Quantum Kernels in Practice

In this lecture, Jen Glick explains how you can use quantum kernels. In machine learning and more specifically in classification problems, kernels are transformations that you can apply to a given dataset to highlight interesting features that enable a better distinction between possible existing classes. You can then construct the quantum counterpart and use quantum computers to compute them. The quantum kernel must be hard to estimate classically to gain a computational advantage (otherwise we could just do it on a classical computer), but simply being hard to simulate doesn't mean the kernel will be useful at all. One approach to using quantum kernels in practice is to design them to exploit structural insight that a classical computer is not able to perform with properties of entanglement or superposition. In fact, the DLOG Kernel can exploit group structure in the data with a proven speedup over any classical counterpart. In the rest of the lecture, Jen Glick presents and comments a simple example of quantum kernel on a dataset with group structure.

FAQ

What kind of practical data can have group structure? It is hard to think of a specific practical dataset.

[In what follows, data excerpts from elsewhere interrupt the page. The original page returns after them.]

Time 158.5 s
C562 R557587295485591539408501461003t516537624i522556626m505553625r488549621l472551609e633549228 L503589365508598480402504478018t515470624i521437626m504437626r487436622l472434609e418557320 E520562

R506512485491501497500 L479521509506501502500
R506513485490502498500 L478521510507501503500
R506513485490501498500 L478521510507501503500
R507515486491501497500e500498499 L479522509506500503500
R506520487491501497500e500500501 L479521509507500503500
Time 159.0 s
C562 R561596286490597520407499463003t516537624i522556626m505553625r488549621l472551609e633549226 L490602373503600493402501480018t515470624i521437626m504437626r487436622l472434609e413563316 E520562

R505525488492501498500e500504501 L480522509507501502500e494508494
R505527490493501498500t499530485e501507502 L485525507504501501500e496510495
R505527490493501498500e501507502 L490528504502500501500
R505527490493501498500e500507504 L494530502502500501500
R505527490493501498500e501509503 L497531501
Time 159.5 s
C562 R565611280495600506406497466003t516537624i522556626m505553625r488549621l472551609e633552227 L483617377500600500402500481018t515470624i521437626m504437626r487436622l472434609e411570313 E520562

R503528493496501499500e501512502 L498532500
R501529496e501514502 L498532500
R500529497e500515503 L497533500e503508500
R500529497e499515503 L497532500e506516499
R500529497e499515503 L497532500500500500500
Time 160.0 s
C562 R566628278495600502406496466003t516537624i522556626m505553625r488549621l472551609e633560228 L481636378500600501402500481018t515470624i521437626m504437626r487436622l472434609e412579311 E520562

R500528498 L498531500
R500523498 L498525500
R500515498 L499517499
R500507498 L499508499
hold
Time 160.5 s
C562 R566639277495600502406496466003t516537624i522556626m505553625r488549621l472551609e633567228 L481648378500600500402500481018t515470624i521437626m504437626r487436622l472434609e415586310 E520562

However, if the data has some kind of symmetry, it is very likely to have a group structure. This is a way of thinking in order to find a problem that will fit into the framework of quantum kernels exploiting group structures. The field and the idea is very early so anyone can find a dataset with structural properties.

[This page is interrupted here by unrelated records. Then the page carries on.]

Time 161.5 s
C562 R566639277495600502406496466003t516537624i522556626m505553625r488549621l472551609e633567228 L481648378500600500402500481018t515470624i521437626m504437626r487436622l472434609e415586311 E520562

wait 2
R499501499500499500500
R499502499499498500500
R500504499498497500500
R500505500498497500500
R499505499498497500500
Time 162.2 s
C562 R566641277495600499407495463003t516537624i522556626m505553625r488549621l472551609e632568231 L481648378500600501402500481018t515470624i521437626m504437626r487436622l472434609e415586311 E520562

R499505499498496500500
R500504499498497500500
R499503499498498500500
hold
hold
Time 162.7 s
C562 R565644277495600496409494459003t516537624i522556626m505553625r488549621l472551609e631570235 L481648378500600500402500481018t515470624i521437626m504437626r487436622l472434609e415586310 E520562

How to know if a quantum kernel is hard to estimate classically or not before starting to work on it? Hard to estimate classically means you can prepare and execute the quantum circuit efficiently whereas a classical implementation will take an exponentially longer time to compute. There are known classes of quantum circuit that obey those properties. On the contrary, quantum circuits with a lot of entanglement or qubits do not necessarily mean the corresponding circuit is hard to estimate classically. Thus, the known classes are a good starting point in order to build a quantum kernel that will bring a speedup advantage.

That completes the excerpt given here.